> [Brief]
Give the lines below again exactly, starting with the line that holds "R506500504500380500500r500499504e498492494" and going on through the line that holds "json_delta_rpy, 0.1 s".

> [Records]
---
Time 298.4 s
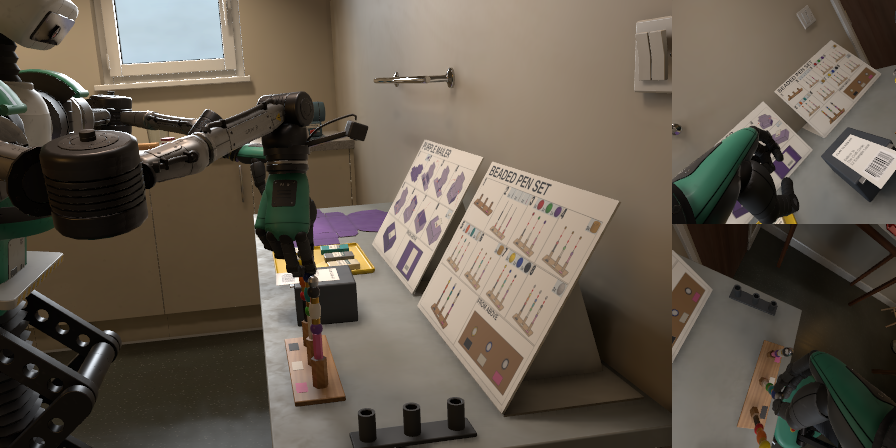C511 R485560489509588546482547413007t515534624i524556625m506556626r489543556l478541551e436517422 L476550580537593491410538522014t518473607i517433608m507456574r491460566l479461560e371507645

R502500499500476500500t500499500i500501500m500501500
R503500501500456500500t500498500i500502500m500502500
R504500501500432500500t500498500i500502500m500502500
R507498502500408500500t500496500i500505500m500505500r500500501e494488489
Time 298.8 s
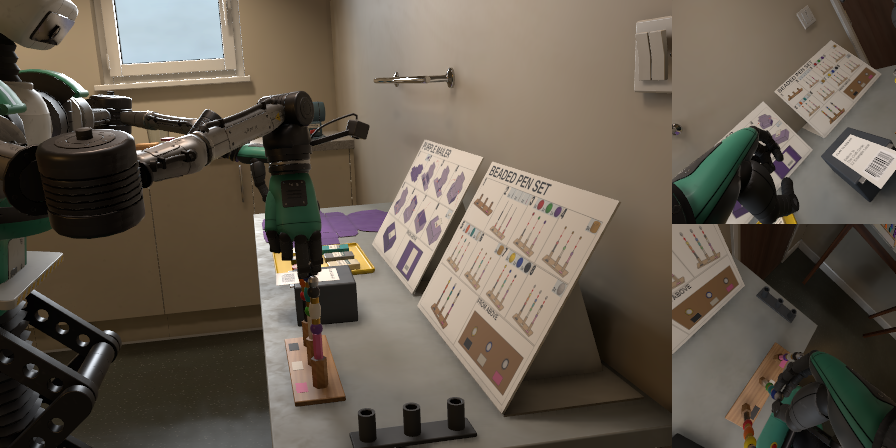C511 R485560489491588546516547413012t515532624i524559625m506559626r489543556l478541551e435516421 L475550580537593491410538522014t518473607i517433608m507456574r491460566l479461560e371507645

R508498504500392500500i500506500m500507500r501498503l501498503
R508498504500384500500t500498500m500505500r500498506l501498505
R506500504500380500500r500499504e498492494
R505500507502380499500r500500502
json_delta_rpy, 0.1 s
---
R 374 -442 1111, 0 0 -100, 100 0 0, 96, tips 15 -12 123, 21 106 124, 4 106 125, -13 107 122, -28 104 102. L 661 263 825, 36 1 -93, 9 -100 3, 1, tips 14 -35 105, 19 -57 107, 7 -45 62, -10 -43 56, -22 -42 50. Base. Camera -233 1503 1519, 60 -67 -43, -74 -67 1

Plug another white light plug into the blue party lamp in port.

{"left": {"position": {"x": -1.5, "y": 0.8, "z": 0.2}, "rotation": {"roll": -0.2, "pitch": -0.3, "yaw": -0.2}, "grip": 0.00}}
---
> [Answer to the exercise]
R506500504500380500500r500499504e498492494
R505500507502380499500r500500502
json_delta_rpy, 0.1 s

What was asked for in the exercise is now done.